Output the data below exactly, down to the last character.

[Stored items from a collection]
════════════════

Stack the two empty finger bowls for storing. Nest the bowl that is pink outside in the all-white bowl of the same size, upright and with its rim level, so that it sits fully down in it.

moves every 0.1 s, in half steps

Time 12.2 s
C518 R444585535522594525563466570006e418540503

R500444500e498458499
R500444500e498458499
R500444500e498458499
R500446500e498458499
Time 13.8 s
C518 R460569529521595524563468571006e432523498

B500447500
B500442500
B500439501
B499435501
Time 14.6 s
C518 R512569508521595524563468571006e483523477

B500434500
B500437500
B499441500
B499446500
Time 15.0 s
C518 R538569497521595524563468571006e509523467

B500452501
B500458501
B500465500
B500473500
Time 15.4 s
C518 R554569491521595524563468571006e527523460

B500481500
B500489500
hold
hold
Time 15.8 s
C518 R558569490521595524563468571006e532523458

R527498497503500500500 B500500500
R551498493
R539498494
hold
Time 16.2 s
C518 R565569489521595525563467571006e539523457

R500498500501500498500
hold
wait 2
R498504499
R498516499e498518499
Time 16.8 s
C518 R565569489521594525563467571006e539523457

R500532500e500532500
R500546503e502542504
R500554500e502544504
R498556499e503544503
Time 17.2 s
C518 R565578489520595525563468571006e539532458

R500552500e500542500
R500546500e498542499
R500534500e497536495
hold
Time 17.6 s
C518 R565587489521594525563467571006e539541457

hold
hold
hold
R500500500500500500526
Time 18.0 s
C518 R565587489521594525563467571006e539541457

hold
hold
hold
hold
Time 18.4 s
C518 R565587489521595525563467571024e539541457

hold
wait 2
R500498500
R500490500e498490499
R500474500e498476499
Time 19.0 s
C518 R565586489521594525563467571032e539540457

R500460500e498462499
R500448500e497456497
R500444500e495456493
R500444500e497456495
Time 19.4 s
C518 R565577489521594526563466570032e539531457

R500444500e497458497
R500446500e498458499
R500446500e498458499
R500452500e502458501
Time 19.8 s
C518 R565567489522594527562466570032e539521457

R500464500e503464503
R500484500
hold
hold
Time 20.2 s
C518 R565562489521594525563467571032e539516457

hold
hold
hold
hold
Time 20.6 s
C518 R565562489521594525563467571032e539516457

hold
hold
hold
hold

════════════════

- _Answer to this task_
Stack the two empty finger bowls for storing. Nest the bowl that is pink outside in the all-white bowl of the same size, upright and with its rim level, so that it sits fully down in it.

moves every 0.1 s, in half steps

Time 12.2 s
C518 R444585535522594525563466570006e418540503

R500444500e498458499
R500444500e498458499
R500444500e498458499
R500446500e498458499
Time 13.8 s
C518 R460569529521595524563468571006e432523498

B500447500
B500442500
B500439501
B499435501
Time 14.6 s
C518 R512569508521595524563468571006e483523477

B500434500
B500437500
B499441500
B499446500
Time 15.0 s
C518 R538569497521595524563468571006e509523467

B500452501
B500458501
B500465500
B500473500
Time 15.4 s
C518 R554569491521595524563468571006e527523460

B500481500
B500489500
hold
hold
Time 15.8 s
C518 R558569490521595524563468571006e532523458

R527498497503500500500 B500500500
R551498493
R539498494
hold
Time 16.2 s
C518 R565569489521595525563467571006e539523457

R500498500501500498500
hold
wait 2
R498504499
R498516499e498518499
Time 16.8 s
C518 R565569489521594525563467571006e539523457

R500532500e500532500
R500546503e502542504
R500554500e502544504
R498556499e503544503
Time 17.2 s
C518 R565578489520595525563468571006e539532458

R500552500e500542500
R500546500e498542499
R500534500e497536495
hold
Time 17.6 s
C518 R565587489521594525563467571006e539541457

hold
hold
hold
R500500500500500500526
Time 18.0 s
C518 R565587489521594525563467571006e539541457

hold
hold
hold
hold
Time 18.4 s
C518 R565587489521595525563467571024e539541457

hold
wait 2
R500498500
R500490500e498490499
R500474500e498476499
Time 19.0 s
C518 R565586489521594525563467571032e539540457

R500460500e498462499
R500448500e497456497
R500444500e495456493
R500444500e497456495
Time 19.4 s
C518 R565577489521594526563466570032e539531457

R500444500e497458497
R500446500e498458499
R500446500e498458499
R500452500e502458501
Time 19.8 s
C518 R565567489522594527562466570032e539521457

R500464500e503464503
R500484500
hold
hold
Time 20.2 s
C518 R565562489521594525563467571032e539516457

hold
hold
hold
hold
Time 20.6 s
C518 R565562489521594525563467571032e539516457

hold
hold
hold
hold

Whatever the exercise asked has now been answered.